Michael and Sean sat either side of their father.
‘What’s this about, Da?’ said Sean.
‘Family, Sean, family…’ He stalled. Sipped coffee. Settled the mug on the bedside cabinet. Folded his hands across his lap. Looked to his sons in turn. ‘Do you remember your mother telling you how your grandfather on her side had a brother and how he died when he was young?’
The brothers nodded.
‘Your Ma told you he died from smallpox. I can’t remember exactly the yarn she spun. Anyway, that’s hardly the point… The point is your grandfather didn’t have one brother, he had two. Their names were Tom and Connor.’ Thomas hesitated. Gulped tar-like black, restorative coffee. ‘The thing is … they died at the same time…’ Thomas fell silent, weighed the gravity of his words.

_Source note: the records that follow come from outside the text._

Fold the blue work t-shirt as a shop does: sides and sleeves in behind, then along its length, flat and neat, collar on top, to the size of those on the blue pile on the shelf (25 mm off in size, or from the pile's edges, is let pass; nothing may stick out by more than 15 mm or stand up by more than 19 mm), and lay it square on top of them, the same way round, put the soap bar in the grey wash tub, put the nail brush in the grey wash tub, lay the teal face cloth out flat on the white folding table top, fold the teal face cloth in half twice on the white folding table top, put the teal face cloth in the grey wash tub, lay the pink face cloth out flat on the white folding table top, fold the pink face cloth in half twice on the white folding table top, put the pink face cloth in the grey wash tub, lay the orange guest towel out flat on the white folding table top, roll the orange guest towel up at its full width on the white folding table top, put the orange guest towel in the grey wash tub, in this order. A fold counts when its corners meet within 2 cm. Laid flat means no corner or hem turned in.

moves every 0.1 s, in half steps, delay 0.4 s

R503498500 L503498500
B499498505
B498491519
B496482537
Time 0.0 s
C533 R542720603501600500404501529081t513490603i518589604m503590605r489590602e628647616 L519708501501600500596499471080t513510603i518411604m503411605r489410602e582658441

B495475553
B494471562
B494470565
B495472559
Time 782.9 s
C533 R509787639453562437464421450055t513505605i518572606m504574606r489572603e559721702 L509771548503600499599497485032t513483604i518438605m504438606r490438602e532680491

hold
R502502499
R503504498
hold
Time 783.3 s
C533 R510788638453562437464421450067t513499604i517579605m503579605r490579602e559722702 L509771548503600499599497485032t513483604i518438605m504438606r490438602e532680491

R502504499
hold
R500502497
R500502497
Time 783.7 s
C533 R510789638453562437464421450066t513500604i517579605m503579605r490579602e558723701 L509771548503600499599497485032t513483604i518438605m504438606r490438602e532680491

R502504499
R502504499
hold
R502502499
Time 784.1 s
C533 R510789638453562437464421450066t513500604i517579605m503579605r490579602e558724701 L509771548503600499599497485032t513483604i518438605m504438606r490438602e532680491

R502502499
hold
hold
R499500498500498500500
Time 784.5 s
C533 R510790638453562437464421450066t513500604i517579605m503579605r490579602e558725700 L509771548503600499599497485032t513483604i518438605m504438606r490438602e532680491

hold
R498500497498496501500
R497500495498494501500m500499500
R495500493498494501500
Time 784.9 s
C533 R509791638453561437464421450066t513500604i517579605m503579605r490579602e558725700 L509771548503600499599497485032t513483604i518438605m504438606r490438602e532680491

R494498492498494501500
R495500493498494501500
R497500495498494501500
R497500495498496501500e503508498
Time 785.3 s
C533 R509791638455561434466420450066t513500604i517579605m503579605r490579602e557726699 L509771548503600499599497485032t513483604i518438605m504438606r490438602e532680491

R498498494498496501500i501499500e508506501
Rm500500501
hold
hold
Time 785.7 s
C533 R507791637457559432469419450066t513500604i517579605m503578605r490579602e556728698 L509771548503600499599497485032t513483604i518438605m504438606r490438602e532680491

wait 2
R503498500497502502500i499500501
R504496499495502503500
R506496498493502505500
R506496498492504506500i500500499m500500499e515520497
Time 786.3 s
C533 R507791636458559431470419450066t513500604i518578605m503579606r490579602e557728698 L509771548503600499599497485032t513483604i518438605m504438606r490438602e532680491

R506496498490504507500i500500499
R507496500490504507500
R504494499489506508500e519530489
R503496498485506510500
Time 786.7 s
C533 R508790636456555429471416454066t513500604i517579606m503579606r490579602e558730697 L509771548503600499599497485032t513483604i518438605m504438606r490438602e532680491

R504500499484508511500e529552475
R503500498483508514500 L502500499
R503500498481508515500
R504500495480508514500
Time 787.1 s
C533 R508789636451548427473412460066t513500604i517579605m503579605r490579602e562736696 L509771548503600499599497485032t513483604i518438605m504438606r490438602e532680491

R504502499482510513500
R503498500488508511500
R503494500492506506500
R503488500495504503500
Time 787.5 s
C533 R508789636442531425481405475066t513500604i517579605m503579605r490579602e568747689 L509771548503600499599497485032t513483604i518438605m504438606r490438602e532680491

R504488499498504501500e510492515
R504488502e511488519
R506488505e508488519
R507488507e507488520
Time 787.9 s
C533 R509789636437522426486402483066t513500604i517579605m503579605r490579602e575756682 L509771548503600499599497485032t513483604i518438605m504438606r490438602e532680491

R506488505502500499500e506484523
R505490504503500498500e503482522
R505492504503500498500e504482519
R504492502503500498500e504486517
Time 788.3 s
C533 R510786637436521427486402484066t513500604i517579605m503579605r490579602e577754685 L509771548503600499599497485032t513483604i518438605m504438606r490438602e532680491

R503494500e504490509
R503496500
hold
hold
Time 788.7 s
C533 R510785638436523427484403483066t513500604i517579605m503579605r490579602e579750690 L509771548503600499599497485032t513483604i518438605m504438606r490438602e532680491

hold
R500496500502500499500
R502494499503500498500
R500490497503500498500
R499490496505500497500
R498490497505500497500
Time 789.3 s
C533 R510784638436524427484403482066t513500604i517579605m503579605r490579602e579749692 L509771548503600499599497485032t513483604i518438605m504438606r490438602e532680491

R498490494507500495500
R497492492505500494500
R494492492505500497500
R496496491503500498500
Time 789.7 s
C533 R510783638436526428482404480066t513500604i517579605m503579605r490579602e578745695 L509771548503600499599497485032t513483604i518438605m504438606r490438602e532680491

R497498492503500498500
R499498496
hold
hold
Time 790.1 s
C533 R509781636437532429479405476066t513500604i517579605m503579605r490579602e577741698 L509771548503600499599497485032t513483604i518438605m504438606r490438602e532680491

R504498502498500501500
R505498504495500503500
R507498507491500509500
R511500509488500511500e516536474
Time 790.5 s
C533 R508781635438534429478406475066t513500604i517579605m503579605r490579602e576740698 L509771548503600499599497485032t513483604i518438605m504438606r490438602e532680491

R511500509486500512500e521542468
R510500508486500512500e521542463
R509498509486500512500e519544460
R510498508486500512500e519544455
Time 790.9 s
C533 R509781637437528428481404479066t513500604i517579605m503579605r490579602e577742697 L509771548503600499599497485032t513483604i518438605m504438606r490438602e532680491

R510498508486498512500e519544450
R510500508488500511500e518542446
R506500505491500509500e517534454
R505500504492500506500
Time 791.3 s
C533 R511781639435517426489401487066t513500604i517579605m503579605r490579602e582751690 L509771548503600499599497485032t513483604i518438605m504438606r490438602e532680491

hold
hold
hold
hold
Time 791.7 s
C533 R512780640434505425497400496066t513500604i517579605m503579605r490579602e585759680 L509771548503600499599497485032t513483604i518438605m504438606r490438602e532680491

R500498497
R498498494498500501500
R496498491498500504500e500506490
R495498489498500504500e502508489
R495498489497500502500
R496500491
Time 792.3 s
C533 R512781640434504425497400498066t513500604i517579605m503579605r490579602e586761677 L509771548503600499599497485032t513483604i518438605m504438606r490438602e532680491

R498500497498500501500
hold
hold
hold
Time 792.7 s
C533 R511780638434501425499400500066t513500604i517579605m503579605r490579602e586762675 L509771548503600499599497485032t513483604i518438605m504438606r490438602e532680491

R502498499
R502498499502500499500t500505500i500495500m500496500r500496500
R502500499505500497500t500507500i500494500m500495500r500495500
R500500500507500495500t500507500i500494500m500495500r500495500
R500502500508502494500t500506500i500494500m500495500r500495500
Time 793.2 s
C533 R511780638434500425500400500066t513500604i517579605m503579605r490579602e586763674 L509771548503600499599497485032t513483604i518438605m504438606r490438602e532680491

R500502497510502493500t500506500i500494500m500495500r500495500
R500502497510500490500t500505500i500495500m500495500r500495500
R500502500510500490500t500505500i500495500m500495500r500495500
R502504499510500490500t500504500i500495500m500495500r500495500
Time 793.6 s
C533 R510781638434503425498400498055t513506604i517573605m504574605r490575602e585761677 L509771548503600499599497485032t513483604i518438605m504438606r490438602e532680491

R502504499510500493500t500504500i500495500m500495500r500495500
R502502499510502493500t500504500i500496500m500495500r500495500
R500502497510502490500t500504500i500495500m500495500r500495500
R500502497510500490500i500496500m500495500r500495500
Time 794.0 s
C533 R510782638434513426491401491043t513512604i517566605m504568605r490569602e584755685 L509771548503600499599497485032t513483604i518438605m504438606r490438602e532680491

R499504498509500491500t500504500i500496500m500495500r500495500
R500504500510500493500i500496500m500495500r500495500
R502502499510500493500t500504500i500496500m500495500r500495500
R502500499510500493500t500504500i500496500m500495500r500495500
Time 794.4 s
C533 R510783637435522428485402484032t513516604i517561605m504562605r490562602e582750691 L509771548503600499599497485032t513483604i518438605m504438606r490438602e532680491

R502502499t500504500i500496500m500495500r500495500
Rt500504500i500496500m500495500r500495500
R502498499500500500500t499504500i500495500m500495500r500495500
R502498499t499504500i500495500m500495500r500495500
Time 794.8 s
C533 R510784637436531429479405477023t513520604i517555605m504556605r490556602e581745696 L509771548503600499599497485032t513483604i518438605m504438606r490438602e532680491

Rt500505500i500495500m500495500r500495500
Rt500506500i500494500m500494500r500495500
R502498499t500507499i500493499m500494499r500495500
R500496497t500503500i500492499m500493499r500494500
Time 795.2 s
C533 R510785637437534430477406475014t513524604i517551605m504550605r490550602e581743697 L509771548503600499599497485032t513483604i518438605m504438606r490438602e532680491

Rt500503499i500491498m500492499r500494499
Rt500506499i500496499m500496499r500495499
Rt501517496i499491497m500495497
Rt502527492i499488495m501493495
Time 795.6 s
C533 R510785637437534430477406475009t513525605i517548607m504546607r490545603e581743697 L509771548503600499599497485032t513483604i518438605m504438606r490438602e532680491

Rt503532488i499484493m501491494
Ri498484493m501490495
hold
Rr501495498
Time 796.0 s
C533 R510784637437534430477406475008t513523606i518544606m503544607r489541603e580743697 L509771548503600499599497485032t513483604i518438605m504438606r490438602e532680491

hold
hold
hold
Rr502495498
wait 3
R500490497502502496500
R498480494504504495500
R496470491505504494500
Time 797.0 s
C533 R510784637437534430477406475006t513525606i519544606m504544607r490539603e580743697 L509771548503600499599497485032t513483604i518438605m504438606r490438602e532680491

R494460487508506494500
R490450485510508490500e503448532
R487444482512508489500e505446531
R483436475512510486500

‘Come on, Da, spit it out. We’ve things to do,’ said Michael.
‘Okay, have it your way. Spic mobsters murdered your grandfather’s brothers in cold blood,’ said Thomas, scanning the faces of his sons, gauging their reactions.
‘That’s blarney,’ said Sean.
‘I only wish it were, Sean. But I’m afraid it’s as real as the drunken old bastard you see laid in this bed before you, so it is.’
Thomas recounted—as best he understood it—the cold-blooded slaying of the O’Shea brothers in an illegal basement distillery on a stormy winter night in 1930.
‘So there you have it. You know as much as I do.’
39
Sean sat back and lit a cigarette. Inhaled a long draw. Exhaled. Said, ‘Do you remember how Ma had taken it?’
‘Course, I do. How could I forget?’
‘When she found out that he’d told us? How it had been the last straw? It tore her apart. At first she’d been furious. Then, when the anger subsided, she became cold. Morose. Detached. Christ’s sake she even gave you and me the cold shoulder. She couldn’t bring herself to love him after that. She never said it, but something inside her died. She was a husk. There was nothing left.’
Michael directed his gaze to his beer. Watched bubbles rising towards the underside of the foaming head. Just like Da, Sean couldn’t—wouldn’t—let it go. Whenever they met for a drink he’d always raise the subject. That balmy evening in 1967 was fixed inside his head, like the anchor of an ocean lin
er on the seabed.
‘Fuck’s sake, Sean, let it go! Why live in the past? It’s pointless. Move on. Ma’s happy enough now, isn’t she?’ implored Michael.
‘It’s okay you saying that, but when you think about it in the cold light of day, those murders, they destroyed Da. In doing so they destroyed the family - our family… If only they’d never happened,’ said Sean, gulping beer. ‘Two more beers, Anna, darling. We need another drink.’
‘Jesus Christ, Sean, I’ve only just got this one,’ Michael objected.
‘I’m not having that. You’re a long time dead.’
Michael shook his head, sucked and blew a long breath and resigned himself to a thick head in the morning.
‘To hell with it … go on then… You do know you’re a madman? I’ll have one more for the road. One more, you hear? No more.’
‘Good man,’ said Sean, slapping his brother on the back.
Michael Casey knew his brother was an asshole, but found himself drawn to their anarchical nights of heavy drinking where they’d reminisce, bounce the bullshit and share the craic. Such nights with Sean provided Michael with an antidote to the increasing conformity and tedium of police work and his faux home life. Drinking with Sean was a buzz.
‘She’s only got eyes for me, bro,’ said Sean with a wink, as the petite lap dancer he’d been eyeing up for the past half-hour, pointed towards a perimeter booth.
‘I’ll be back in fifteen. Watch my drink,’ said Sean swinging from the barstool.
Ten minutes later, Michael smirked as Sean clambered onto the barstool beside him.
‘Enjoy that?’
‘You bet I did. She’s a honey. What I wouldn’t do to…’
Michael interjected with a raised palm. ‘Eh, enough already… I get the picture. Okay?’